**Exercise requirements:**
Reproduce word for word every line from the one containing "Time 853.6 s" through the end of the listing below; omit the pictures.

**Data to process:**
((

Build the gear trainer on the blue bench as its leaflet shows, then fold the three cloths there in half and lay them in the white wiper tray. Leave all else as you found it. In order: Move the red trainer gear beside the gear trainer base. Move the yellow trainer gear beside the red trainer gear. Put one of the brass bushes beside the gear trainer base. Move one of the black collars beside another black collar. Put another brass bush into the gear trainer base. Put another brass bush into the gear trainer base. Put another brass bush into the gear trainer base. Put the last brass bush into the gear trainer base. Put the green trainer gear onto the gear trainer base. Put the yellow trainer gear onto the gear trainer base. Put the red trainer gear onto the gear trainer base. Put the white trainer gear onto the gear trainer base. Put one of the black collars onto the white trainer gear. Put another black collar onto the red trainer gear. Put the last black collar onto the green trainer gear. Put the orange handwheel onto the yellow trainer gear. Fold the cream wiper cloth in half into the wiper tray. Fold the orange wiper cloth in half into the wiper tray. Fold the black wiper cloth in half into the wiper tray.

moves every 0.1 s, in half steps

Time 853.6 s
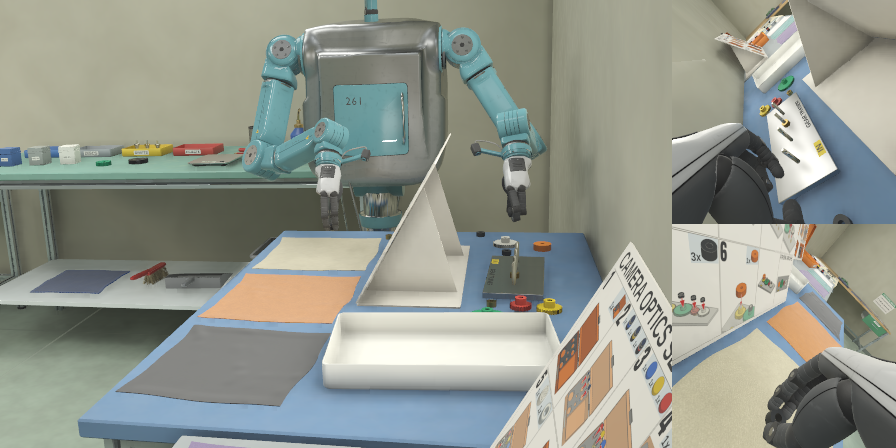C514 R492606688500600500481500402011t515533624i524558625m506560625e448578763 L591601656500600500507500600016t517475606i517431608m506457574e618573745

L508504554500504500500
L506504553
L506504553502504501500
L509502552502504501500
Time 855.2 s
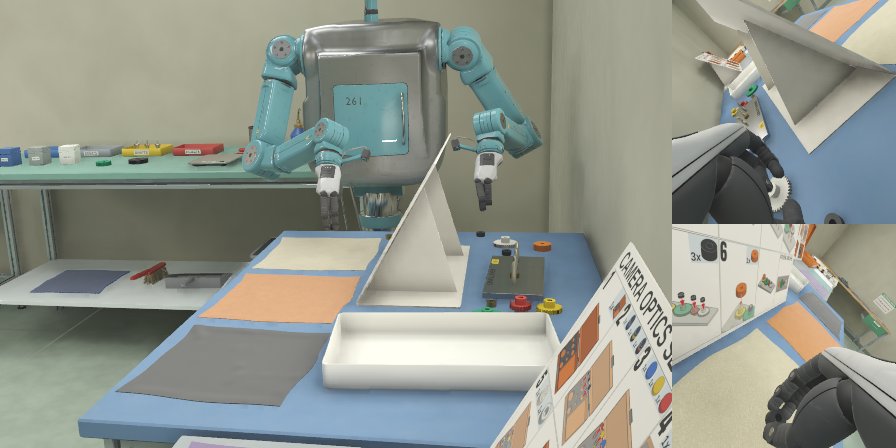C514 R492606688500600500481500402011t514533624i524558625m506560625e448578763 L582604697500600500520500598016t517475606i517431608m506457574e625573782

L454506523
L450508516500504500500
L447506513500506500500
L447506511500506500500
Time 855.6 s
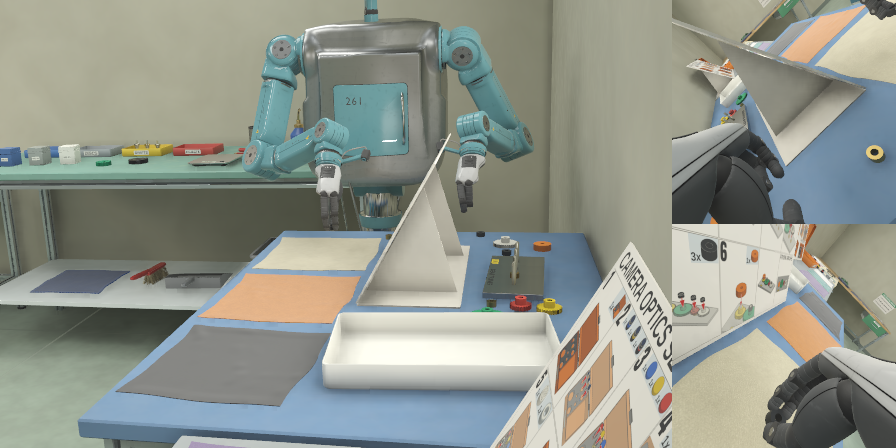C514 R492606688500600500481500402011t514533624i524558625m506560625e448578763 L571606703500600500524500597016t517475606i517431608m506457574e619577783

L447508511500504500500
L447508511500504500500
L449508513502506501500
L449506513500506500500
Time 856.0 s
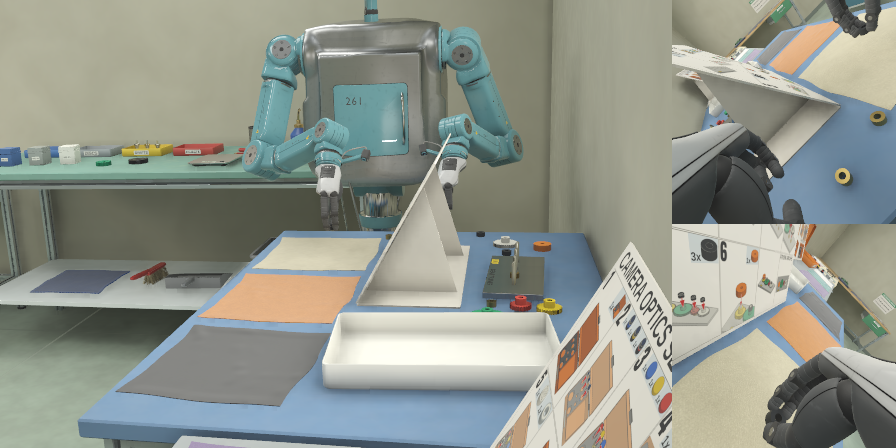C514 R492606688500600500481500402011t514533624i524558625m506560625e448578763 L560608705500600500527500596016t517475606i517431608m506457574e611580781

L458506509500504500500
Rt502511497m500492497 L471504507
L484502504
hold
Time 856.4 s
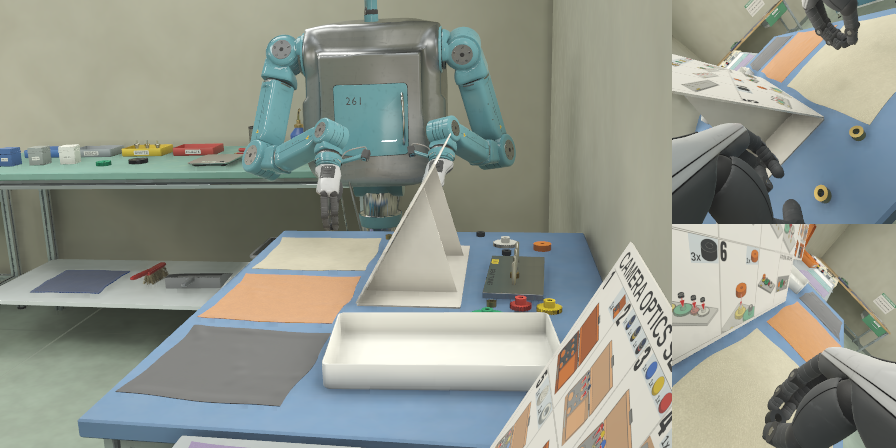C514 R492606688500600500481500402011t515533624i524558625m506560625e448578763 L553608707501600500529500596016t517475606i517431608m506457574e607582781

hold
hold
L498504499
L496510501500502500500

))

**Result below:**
Time 853.6 s
C514 R492606688500600500481500402011t515533624i524558625m506560625e448578763 L591601656500600500507500600016t517475606i517431608m506457574e618573745

L508504554500504500500
L506504553
L506504553502504501500
L509502552502504501500
Time 855.2 s
C514 R492606688500600500481500402011t514533624i524558625m506560625e448578763 L582604697500600500520500598016t517475606i517431608m506457574e625573782

L454506523
L450508516500504500500
L447506513500506500500
L447506511500506500500
Time 855.6 s
C514 R492606688500600500481500402011t514533624i524558625m506560625e448578763 L571606703500600500524500597016t517475606i517431608m506457574e619577783

L447508511500504500500
L447508511500504500500
L449508513502506501500
L449506513500506500500
Time 856.0 s
C514 R492606688500600500481500402011t514533624i524558625m506560625e448578763 L560608705500600500527500596016t517475606i517431608m506457574e611580781

L458506509500504500500
Rt502511497m500492497 L471504507
L484502504
hold
Time 856.4 s
C514 R492606688500600500481500402011t515533624i524558625m506560625e448578763 L553608707501600500529500596016t517475606i517431608m506457574e607582781

hold
hold
L498504499
L496510501500502500500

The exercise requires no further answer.